Effective Python has a great chapter that goes over concurrency and parallelism using threads, coroutines and subprocesses. There are a lot of non-trivial code examples that the author gradually shows how to improve with more advanced language features over the course of several chapters so it's not all thrown at you at once, enabling you see benefits and pitfalls of approaching problems with different techniques. I highly suggest it even beyond learning async features.


These might help:

* Async Python in real life - https://guicommits.com/async-python-in-real-life/

* Python Concurrency: The Tricky Bits - https://python.hamel.dev/concurrency/


async programming IS hard to get your head around.

The resources you suggest are spot on.

AND, async programming will really only click when you do lots of it.

Read tons of async resources like the ones above, write lots of async code. One day you'll realise it's second nature.


Thanks a lot, I'll keep this in mind and try to write as much async code as possible.

>One day you'll realise it's second nature.

This is great but then the curse of knowledge hits you hard haha


>> write lots of async code.

> Thanks a lot, I'll keep this in mind and try to write as much async code as possible.

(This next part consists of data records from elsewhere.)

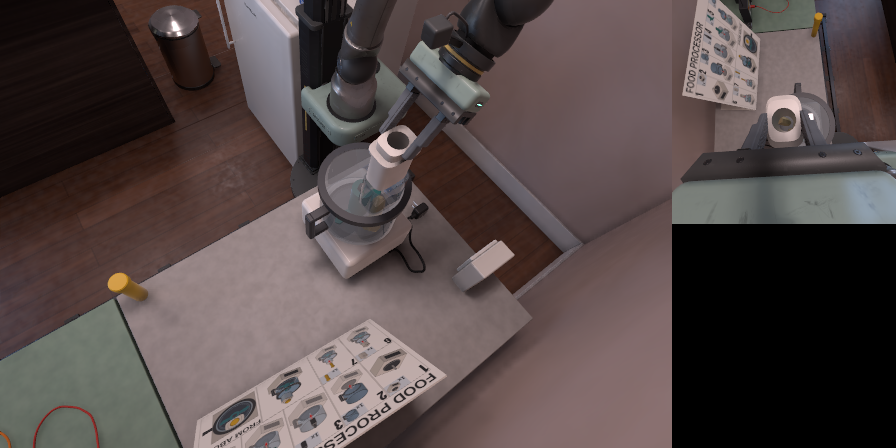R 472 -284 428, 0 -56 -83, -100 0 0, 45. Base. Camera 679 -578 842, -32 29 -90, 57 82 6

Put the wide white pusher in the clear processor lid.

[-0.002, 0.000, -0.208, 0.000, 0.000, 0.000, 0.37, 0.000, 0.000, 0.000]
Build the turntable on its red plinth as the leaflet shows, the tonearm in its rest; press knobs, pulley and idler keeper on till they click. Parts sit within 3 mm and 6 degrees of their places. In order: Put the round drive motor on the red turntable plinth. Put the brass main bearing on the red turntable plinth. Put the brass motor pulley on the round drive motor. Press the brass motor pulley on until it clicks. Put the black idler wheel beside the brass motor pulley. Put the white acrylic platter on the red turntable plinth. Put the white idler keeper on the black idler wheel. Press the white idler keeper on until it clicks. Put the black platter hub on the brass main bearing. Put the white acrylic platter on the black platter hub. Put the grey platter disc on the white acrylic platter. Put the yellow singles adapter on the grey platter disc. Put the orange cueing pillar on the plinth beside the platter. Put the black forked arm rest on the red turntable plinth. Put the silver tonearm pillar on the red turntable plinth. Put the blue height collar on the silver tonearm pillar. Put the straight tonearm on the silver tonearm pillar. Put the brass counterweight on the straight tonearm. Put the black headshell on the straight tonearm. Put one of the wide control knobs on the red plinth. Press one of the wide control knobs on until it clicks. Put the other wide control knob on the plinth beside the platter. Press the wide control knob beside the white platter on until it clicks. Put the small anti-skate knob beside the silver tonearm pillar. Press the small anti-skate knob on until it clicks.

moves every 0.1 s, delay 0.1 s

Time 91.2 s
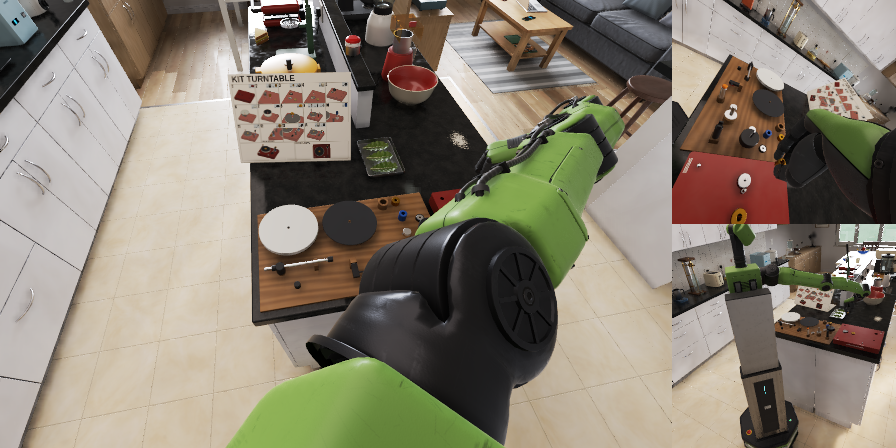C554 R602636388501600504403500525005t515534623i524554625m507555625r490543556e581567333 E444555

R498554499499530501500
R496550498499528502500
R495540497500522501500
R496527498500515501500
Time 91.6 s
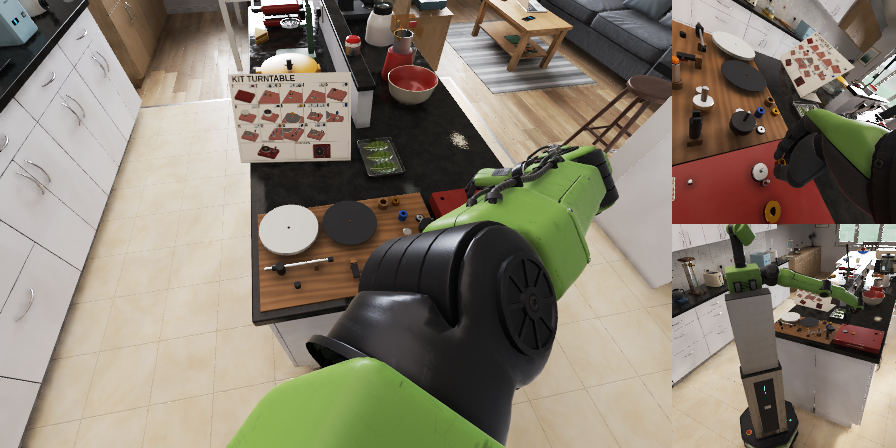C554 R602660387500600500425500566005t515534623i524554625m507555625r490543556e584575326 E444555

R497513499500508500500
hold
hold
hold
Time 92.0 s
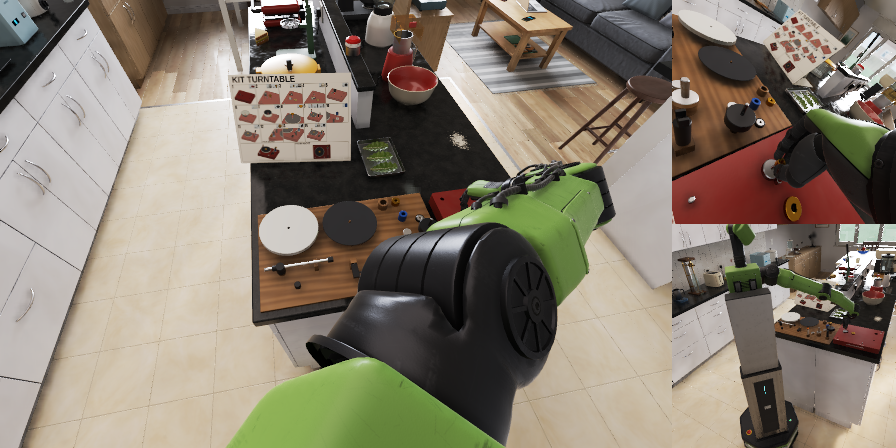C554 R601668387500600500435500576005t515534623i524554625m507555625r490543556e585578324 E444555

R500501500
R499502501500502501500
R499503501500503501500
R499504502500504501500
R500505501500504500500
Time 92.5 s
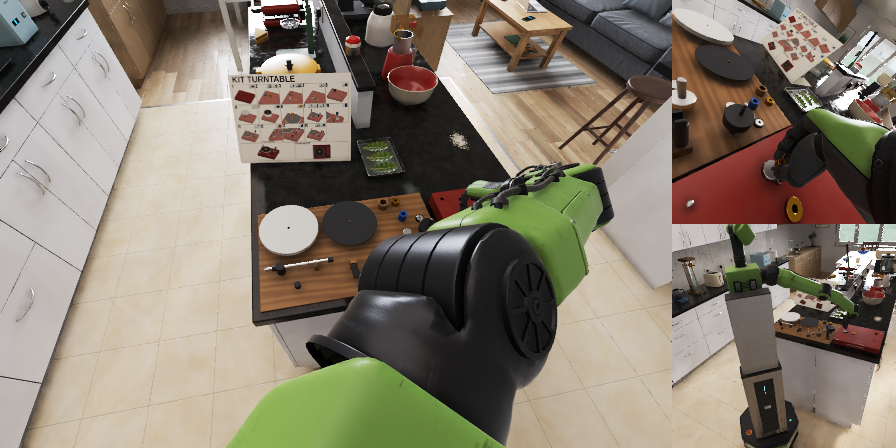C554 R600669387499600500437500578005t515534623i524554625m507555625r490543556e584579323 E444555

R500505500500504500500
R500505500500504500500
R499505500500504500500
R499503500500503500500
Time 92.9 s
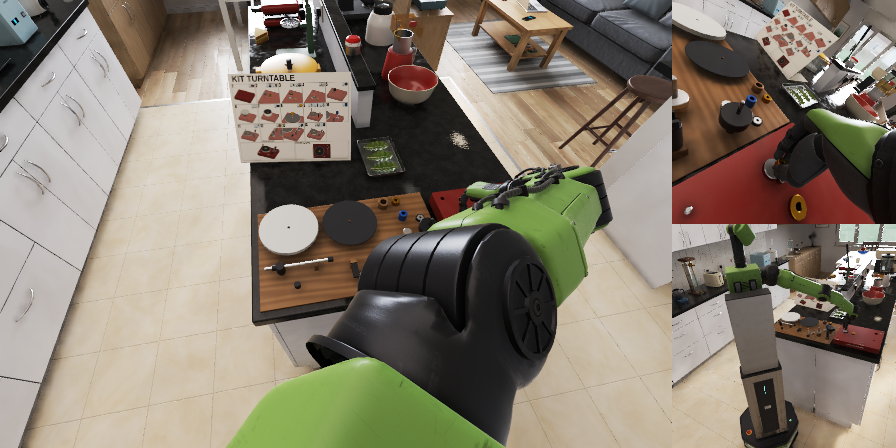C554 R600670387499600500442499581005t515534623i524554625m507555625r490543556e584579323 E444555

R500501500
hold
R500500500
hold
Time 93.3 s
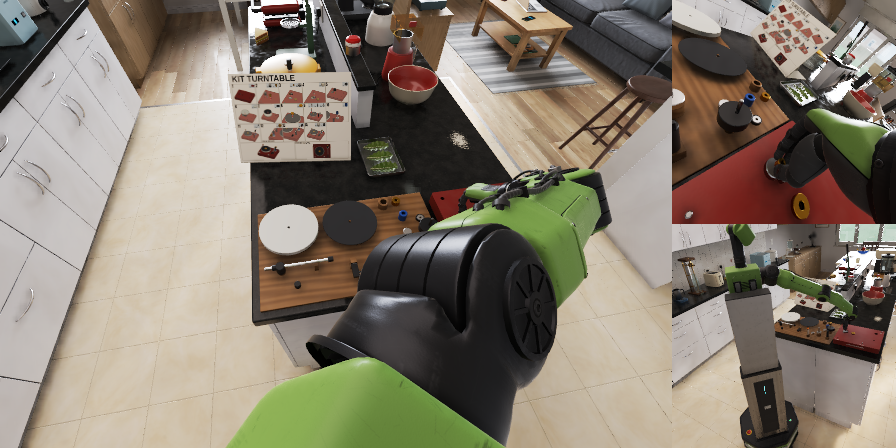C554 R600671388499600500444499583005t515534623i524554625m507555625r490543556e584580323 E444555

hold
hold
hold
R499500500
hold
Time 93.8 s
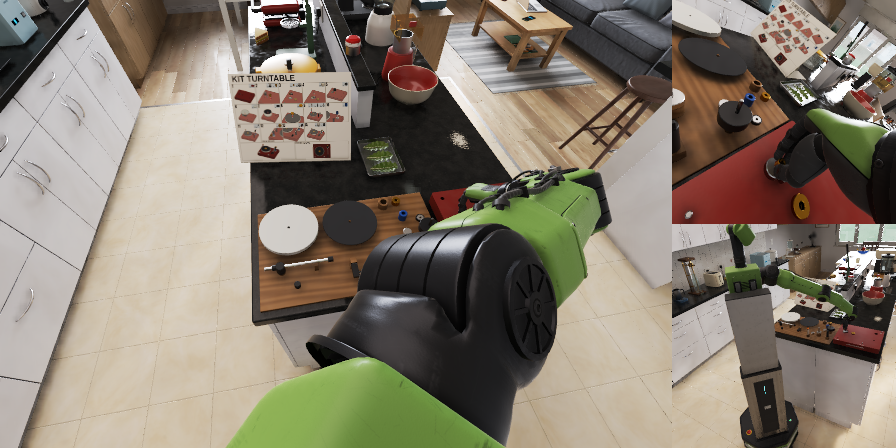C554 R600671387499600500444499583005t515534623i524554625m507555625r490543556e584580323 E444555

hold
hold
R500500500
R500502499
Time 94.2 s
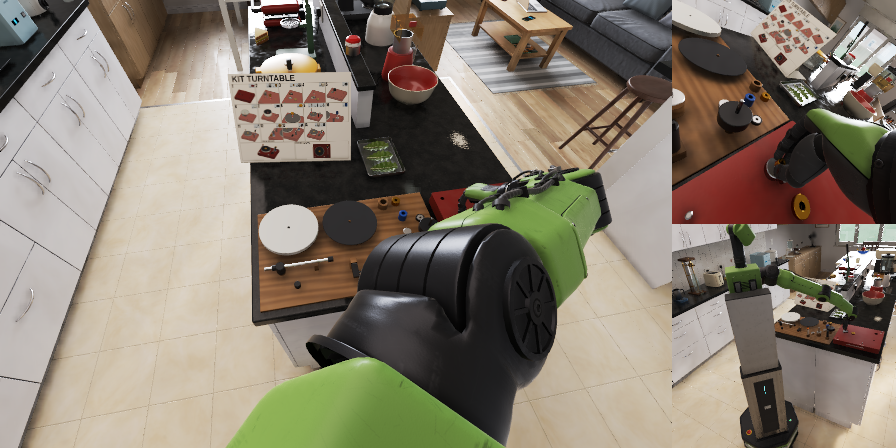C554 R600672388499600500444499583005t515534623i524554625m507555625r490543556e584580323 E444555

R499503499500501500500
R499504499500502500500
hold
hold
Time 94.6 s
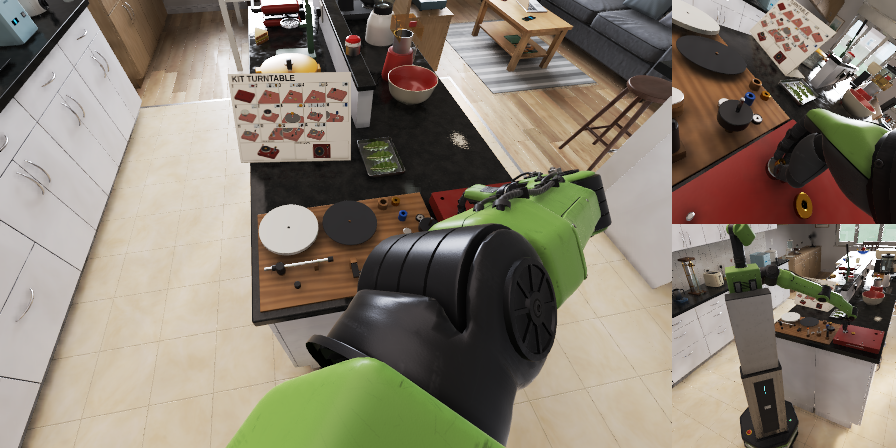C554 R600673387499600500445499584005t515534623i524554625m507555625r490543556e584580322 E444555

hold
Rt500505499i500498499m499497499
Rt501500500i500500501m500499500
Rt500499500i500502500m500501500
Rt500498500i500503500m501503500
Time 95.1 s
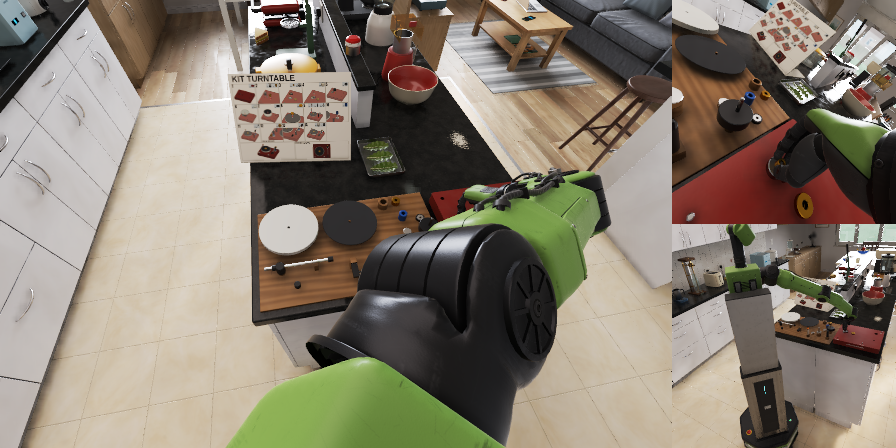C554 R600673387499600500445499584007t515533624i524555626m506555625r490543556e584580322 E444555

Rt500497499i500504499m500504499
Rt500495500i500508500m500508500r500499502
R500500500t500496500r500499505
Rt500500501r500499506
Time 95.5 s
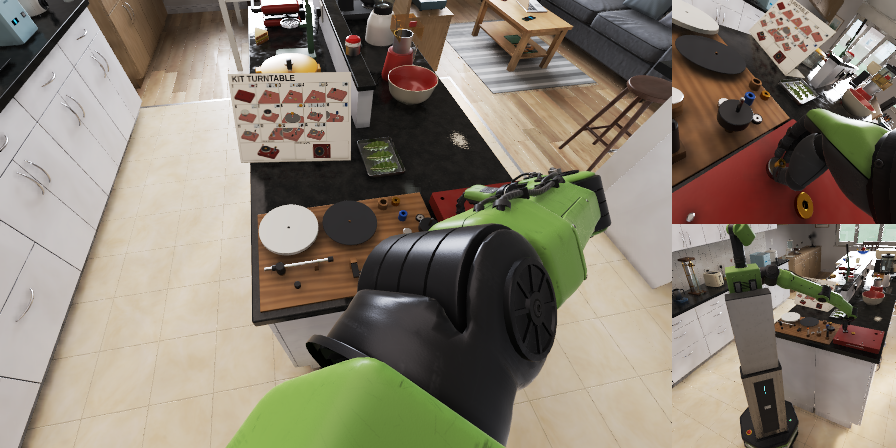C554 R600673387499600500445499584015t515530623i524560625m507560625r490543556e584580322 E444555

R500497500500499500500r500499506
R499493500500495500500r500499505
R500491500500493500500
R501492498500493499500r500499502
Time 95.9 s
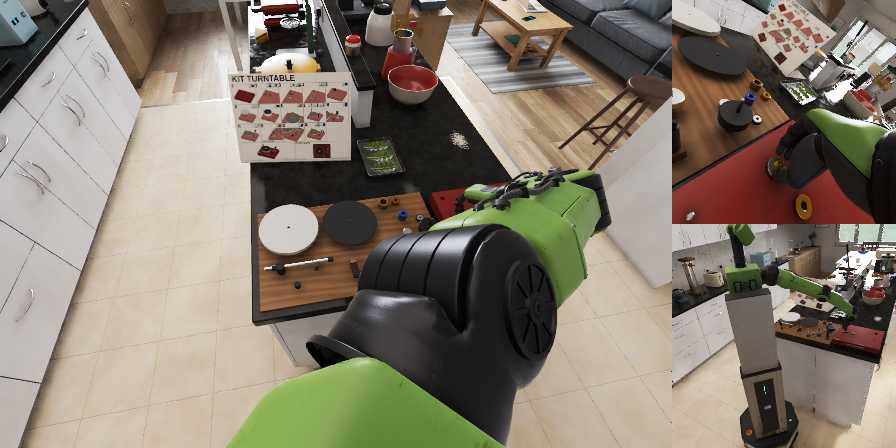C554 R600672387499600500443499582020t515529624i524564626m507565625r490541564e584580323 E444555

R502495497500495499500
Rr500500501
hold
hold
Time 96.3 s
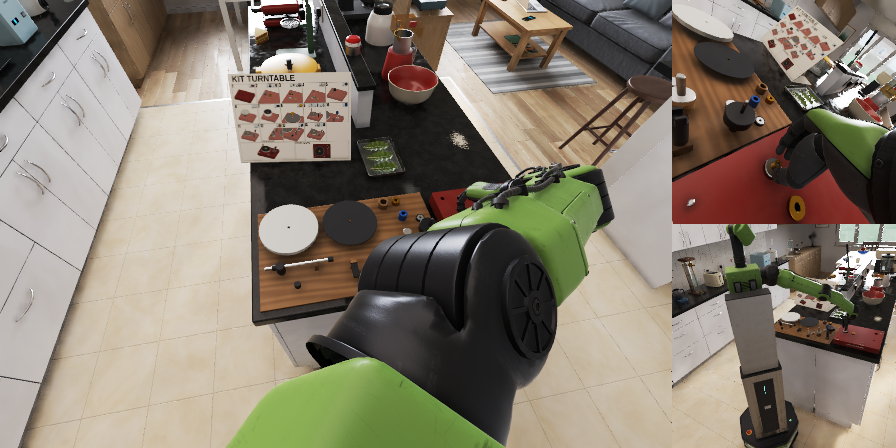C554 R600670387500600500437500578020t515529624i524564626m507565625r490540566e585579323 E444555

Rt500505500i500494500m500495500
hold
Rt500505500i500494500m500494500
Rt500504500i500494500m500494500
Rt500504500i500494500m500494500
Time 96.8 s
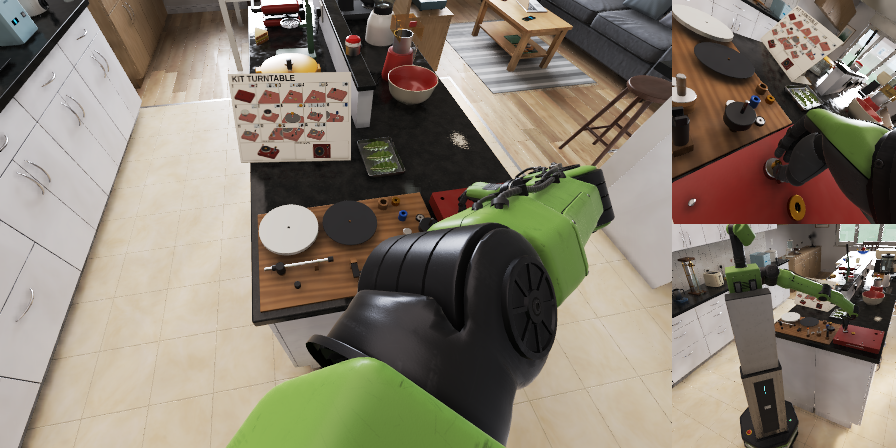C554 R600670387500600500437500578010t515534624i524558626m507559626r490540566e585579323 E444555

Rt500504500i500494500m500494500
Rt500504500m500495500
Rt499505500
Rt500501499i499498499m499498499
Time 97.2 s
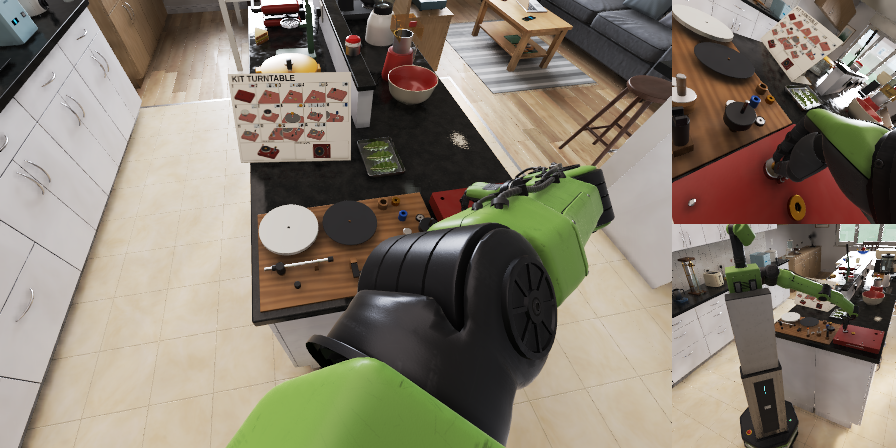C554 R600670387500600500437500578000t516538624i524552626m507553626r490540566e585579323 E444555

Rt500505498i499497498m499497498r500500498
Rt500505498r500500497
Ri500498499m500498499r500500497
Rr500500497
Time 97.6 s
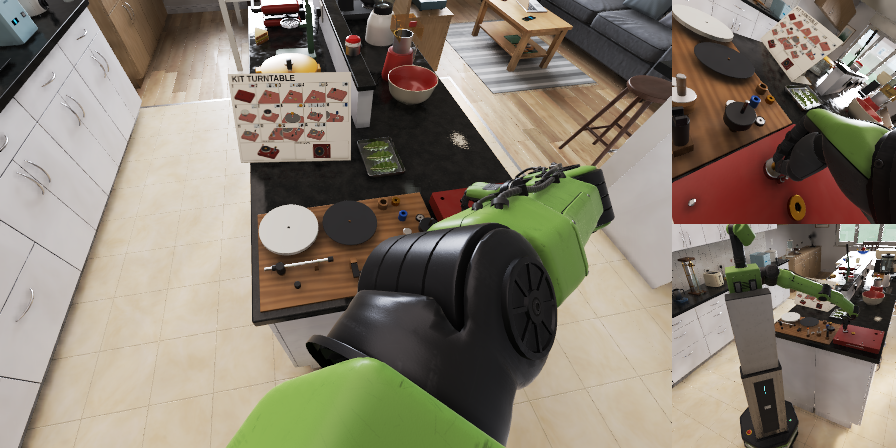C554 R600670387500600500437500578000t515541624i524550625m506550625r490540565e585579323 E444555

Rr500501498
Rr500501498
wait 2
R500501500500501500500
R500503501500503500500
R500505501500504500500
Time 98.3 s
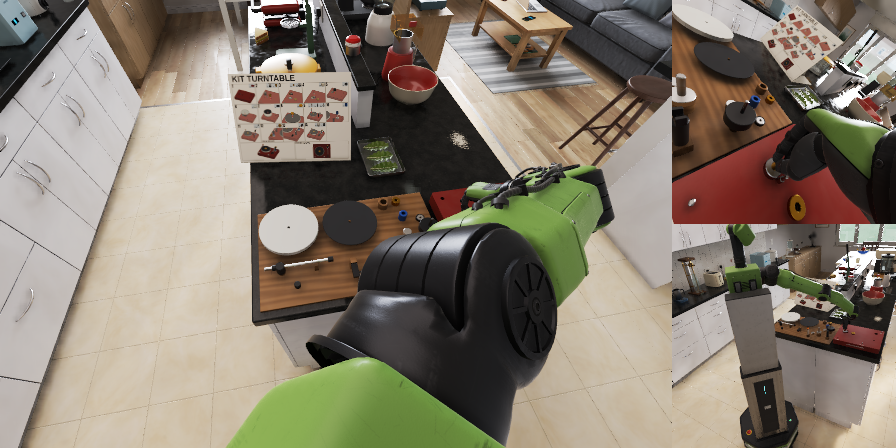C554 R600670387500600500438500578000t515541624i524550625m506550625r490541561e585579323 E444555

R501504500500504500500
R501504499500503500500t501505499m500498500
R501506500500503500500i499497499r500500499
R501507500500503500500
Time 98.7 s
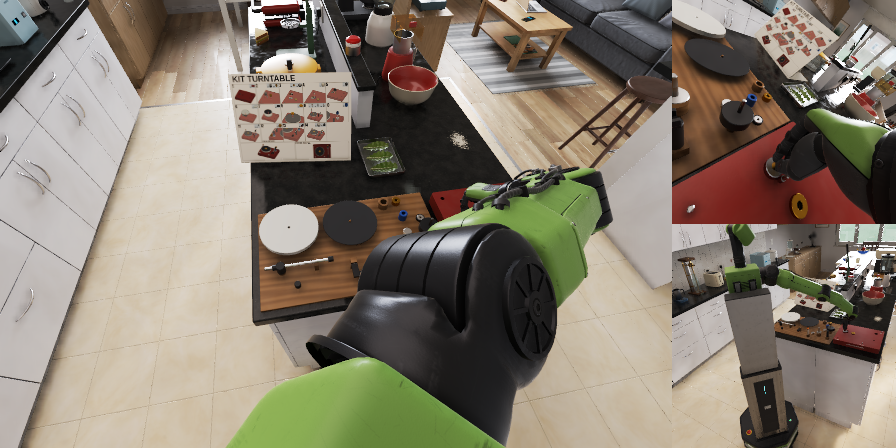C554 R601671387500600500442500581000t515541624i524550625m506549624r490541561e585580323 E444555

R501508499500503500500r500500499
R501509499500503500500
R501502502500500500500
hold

Only write async code if the advantages outweigh the downsides, not just by default in order to do some training for yourself. Unless it is in a hobby project where training yourself is part of the goal.


i finally got callbacks this year when i pictured someone tossing a yo-yo into an elevator going down a few random floors and rolling out. the elevator leaves but i am still yanking on that yo-yo some random floor.


This is my learning goal right now, I can’t thank you enough!


You're welcome! Rewatch Philip's video as many times as you need until the concepts sink in, before you move into learning promises and await/async [1]. Similarly for Jake Archibald's video.

Good luck!

[1]: from what I gather asynchronous programming using callbacks isn't used anymore but it might be instructive to start with it, understand the issues with it, and why promises replaced this style.


Anything for React (modern versions)?


The beta docs are really good. I just keep re-reading them, particularly "You might not need an effect", and I still keep finding nuggets that surprise me.


No because the React team changes their approach every other year anyways.